毎月の生活費はなんとか管理できていても、急な出費があると家計が崩れてしまうことがあります。
たとえば、家電の故障、医療費、冠婚葬祭、車の修理、住まいの更新費用などは、予定していないタイミングで発生することがあります。
急な出費を完全になくすことはできませんが、あらかじめ予備費を用意しておくと、落ち着いて対応しやすくなります。

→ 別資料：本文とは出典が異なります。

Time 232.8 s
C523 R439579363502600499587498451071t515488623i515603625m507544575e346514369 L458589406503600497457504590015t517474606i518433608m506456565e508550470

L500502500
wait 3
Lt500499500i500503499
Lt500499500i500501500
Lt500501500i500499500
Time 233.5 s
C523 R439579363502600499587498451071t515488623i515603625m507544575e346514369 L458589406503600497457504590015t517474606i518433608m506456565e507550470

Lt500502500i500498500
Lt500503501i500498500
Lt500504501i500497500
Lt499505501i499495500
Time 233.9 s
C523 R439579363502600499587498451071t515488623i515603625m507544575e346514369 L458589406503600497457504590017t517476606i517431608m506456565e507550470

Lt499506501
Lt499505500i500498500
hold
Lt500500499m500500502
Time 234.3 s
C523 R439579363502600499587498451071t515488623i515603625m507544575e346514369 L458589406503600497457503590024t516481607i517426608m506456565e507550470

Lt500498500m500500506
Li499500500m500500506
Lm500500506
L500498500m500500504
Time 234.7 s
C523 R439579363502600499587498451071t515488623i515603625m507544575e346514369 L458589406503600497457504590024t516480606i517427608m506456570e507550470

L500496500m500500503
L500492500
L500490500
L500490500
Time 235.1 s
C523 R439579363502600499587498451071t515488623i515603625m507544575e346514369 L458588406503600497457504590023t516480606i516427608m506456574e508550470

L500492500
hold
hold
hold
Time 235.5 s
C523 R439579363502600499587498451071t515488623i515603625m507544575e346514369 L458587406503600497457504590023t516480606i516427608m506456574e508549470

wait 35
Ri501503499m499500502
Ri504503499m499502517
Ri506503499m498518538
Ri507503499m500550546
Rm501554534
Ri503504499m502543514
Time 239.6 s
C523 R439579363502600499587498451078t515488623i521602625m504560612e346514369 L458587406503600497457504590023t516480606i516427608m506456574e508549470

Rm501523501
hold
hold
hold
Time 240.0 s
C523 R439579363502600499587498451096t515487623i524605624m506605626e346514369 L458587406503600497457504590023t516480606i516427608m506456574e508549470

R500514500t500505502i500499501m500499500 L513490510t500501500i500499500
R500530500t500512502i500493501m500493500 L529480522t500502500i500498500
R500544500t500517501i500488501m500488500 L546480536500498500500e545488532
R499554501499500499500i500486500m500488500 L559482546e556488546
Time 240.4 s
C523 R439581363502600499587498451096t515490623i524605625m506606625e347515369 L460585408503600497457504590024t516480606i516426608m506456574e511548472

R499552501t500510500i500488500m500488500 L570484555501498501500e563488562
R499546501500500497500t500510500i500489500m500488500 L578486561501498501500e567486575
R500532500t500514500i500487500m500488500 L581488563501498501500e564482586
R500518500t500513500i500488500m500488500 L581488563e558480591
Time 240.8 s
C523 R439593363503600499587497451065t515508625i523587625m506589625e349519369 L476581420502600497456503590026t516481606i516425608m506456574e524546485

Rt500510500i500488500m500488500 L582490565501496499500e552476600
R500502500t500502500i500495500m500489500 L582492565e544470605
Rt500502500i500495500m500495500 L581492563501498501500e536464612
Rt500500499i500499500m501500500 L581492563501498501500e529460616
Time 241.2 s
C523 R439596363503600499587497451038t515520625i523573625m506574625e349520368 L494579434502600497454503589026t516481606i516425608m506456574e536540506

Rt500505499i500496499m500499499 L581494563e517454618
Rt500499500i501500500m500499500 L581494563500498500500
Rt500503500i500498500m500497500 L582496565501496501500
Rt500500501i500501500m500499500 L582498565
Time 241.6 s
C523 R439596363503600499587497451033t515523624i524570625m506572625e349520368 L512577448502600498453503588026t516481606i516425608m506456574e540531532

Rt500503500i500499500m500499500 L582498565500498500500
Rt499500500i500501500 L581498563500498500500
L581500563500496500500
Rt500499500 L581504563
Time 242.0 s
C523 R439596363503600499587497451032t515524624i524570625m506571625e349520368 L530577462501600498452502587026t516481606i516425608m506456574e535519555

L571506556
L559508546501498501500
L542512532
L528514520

この記事では、急な出費に備えるための考え方や、予備費の作り方をQ&A形式でわかりやすく解説します。
- 急な出費に多い項目
- 予備費と生活防衛資金の考え方
- 急な出費に備えるための準備方法
- 家計管理で確認したいポイント
- 無理なく予備費を作るコツ
Q. 急な出費に備えるにはどうすればいい?
急な出費に備えるには、毎月の生活費とは別に「予備費」を用意しておくことが大切です。
予備費とは、予定外の支払いに備えるためのお金です。
たとえば、次のような出費に使います。
- 家電の故障や買い替え
- 急な医療費
- 冠婚葬祭
- 車の修理や車検
- 住まいの更新料や修理費
- 子ども関連の急な支出
- 帰省や交通費
急な出費は、毎月あるとは限りません。
しかし、発生したときの金額が大きくなることもあるため、少しずつ備えておくと安心です。
結論:毎月少しずつ予備費を積み立てる
急な出費に備えるには、毎月少額でも予備費を積み立てておく方法がおすすめです。
最初から大きな金額を用意する必要はありません。
たとえば、次のような形でも始められます。
- 毎月1,000円を予備費にする
- 毎月3,000円を別口座に移す
- ボーナスや臨時収入の一部を残す
- 使わなかった生活費を予備費に回す
- 家計簿で余った分を翌月に繰り越す
大切なのは、急な出費用のお金を生活費と分けて考えることです。
生活費の中に混ぜてしまうと、気づかないうちに使ってしまうことがあります。
理由:急な出費は家計の赤字につながりやすい
急な出費は、毎月の予算に入っていないことが多いため、家計の赤字につながりやすいです。
たとえば、普段は黒字でも、急に数万円の家電修理や医療費が必要になると、その月だけ赤字になることがあります。
また、クレジットカードで支払った場合、翌月以降の引き落としが増えて、家計が見えにくくなることもあります。
予備費があれば、急な支払いがあっても生活費や貯金を大きく崩さずに対応しやすくなります。
もちろん、すべての出費を完全に予測することはできません。
そのため、無理のない範囲で少しずつ備えておくことが大切です。
具体的な確認ポイント
ここでは、急な出費として起こりやすい項目を確認していきます。
1. 家電の故障・買い替え
冷蔵庫、洗濯機、エアコン、電子レンジなどの家電は、急に調子が悪くなることがあります。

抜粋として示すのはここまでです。